Hello everyone.
My question is about sing-cell RNASeq. I am re-analyzing a scRNA raw data in my lab, which has previously analyzed by seqencing company, i am trying to replicate the results and update/optimize my pipeline. Currently my pipeline is as follows:
1. Creating custom reference
I indexed the reference genome and annotation, same with the reference used before. The UTR info has been included, and non-polyA elements has been excluded, left coding protein sequence (with added UTR) only. The command is
cellranger mkref --genome A --fasta /data/user/Genome/A.fa --genes /data/user/Genome/A.gtf --memgb 50 --nthreads 10
2. QC and quantification of scRNA
cellranger count --id=MySample --transcriptome=A --fastqs=/data/user/scRNA/MySample --sample=MySample --r1-length=28 --r2-length=91 --localcores=8 --localmem=64 --nosecondary
Then I got the webSummary.html generated by cellranger, and one metric (Reads Mapped Confidently to Transcriptome) is substentially different from the one in company's web summary report.

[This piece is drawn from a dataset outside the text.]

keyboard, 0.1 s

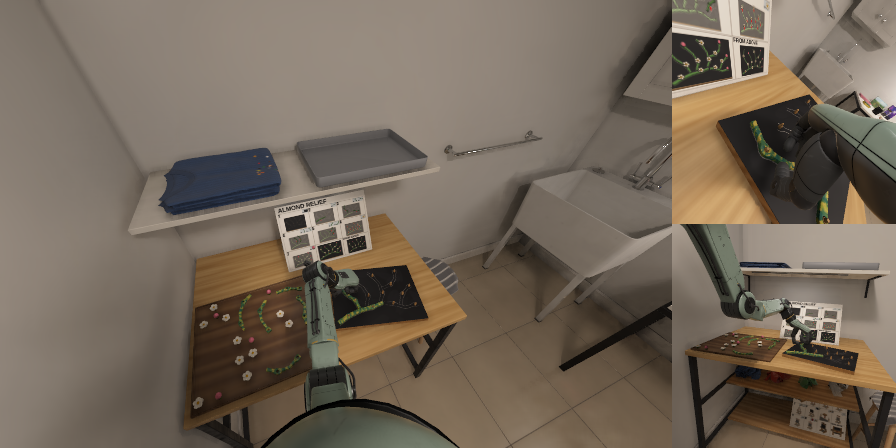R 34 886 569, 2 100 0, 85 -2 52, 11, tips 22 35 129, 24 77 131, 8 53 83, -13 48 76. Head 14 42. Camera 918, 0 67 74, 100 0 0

Here are some metrics in the web summary:
>Metric: from company / from mine
Estimated Number of cells : 13151 / 12999
Mean Reads Per Cell : 25092 / 25385
Median Genes Per Cell: 4771 / 4539
Many others but with similar values ...
Reads Mapped Confidently to Transcriptome: 79.29% / 65.1%
As far as I know, the annotation information should intrgrate UTR sequence into exon, as indicated here. And it seems no filter needed to be done to the raw seqence fastq before using cellranger count.
I have no idea about it then. So what goes wrong in my pipeline or I miss some pre-processing steps?
Appreciate any suggestions and discussions.